В ходе беседы я указал Сталину на поведение духовенства в Албании, особенно католического, на наше отношение к нему и спросил его, как он находил эту позицию.
— Ватикан, — сказал в частности товарищ Сталин, — это центр реакции, орудие на службе капиталу и мировой реакции, которые поддерживают эту диверсионную и шпионскую международную организацию. Это факт, что многие католические священники и миссионеры Ватикана являются заядлыми шпионами мирового масштаба. Через них империализм старался и старается осуществить свои цели.
Затем он рассказал мне, что однажды в Ялте, беседуя о проблемах антигитлеровской войны, Рузвельт, Черчилль и другие сказали ему: «Давайте не будем больше бороться с римским папой. За что вы обрушиваетесь на него?!»
«У меня нет никаких отношений с ним», — ответил им Сталин.
«Тогда сделаем папу союзником, — сказали они, — включим его в коалицию великих союзников».
«Согласен, — ответил им Сталин, — но антифашистский союз — это союз для ликвидации фашизма и нацизма. Как вам известно, господа, война эта ведется солдатами, пушками, пулеметами, танками, самолетами. Пусть нам папа скажет, или скажите вы, какой армией, пушками, пулеметами, танками и т. д. располагает папа для войны, и мы сделаем его союзником. Союзников для разговоров и ладана нам не надо».
После этого они больше не упомянули о папе и Ватикане.
— Имелись ли в Албании такие католические священники, которые изменили народу? — спросил затем товарищ Сталин.
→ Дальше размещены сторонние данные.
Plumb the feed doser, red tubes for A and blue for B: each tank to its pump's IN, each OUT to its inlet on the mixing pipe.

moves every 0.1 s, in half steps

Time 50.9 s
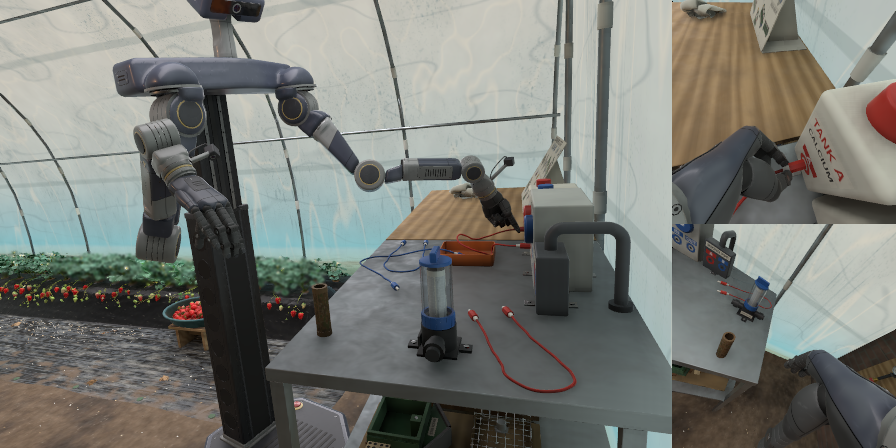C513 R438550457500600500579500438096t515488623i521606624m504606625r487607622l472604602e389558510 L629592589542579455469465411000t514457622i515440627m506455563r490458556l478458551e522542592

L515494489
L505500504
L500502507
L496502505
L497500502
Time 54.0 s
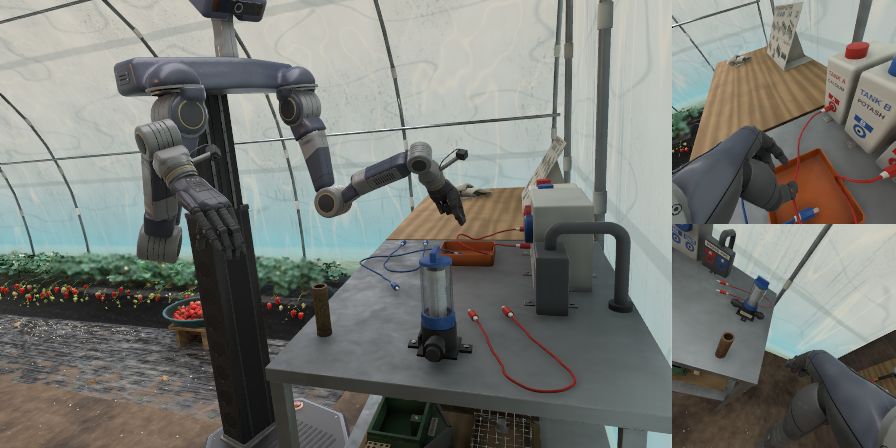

— Да, — ответил я ему, — причем главари католической церкви с самого начала присоединились к фашистским захватчикам, полностью стали на службу им, из кожи вон лезли для подрыва нашей Национально-освободительной борьбы и увековечения чужеземного господства.
— Что вы сделали с ними?
— После победы, — сказал я, — мы схватили, отдали под суд и заслуженно наказали их.
— Правильно сделали, — сказал он мне.
— Имелись ли у вас другие, которые хорошо вели себя? — спросил он.
— Да, — сказал я ему, — особенно духовники православного и мусульманского вероисповеданий.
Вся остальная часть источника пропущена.